Un’altra trovata pubblicitaria. Come tutta l’operazione di guerrilla marketing messa in moto per creare l’attesa su ‘Reflektor’ il bellissimo nuovo album che ha segnato il ritorno degli Arcade Fire. La richiesta di un dress code obbligatorio per poter assistere ai loro concerti nel segmento dell’imminente tour Nord Americano (“formal attire or costume dress code”). Apriti cielo. L’Italia gossippara e fancazzista, l’Italia un po’ voyeur dall’alto del vessillo della libertà (che quasi sempre da queste parti fa rima con censura), sta montando una clamorosa protesta di sdegno.

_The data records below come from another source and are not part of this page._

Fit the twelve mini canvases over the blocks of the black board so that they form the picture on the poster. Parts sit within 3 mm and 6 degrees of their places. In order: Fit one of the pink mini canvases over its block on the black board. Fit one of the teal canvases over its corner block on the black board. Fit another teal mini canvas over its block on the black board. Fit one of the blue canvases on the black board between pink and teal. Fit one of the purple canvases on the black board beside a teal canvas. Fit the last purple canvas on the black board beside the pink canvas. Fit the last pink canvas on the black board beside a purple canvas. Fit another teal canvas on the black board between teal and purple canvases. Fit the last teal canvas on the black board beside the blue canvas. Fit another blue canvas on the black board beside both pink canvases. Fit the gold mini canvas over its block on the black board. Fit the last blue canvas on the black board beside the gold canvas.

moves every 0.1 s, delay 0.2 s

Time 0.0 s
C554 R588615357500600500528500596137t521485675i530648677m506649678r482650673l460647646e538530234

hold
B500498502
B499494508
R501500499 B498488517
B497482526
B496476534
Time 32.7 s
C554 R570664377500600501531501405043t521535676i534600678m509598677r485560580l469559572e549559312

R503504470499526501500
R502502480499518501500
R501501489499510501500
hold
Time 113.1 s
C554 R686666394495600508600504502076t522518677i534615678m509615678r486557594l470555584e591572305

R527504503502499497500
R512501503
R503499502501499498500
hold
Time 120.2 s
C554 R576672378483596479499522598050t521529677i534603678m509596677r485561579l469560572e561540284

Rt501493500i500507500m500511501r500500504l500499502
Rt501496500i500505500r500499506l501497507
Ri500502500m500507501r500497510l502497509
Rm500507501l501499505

Polemiche feroci ha scritto qualcuno, vergogna e schifo ha scritto qualcun altro… speriamo presto che Studio Aperto o Lucignolo possano far luce sulla questione. Che appare gravissima (evidentemente) come quelle dolorose che han riempito (purtroppo) le pagine di cronaca nelle ultime ore. Brutti del mondo unitevi! Armatevi e partite! Avete trovato un motivo per fare un’altra guerra! Abbiate cura di voi!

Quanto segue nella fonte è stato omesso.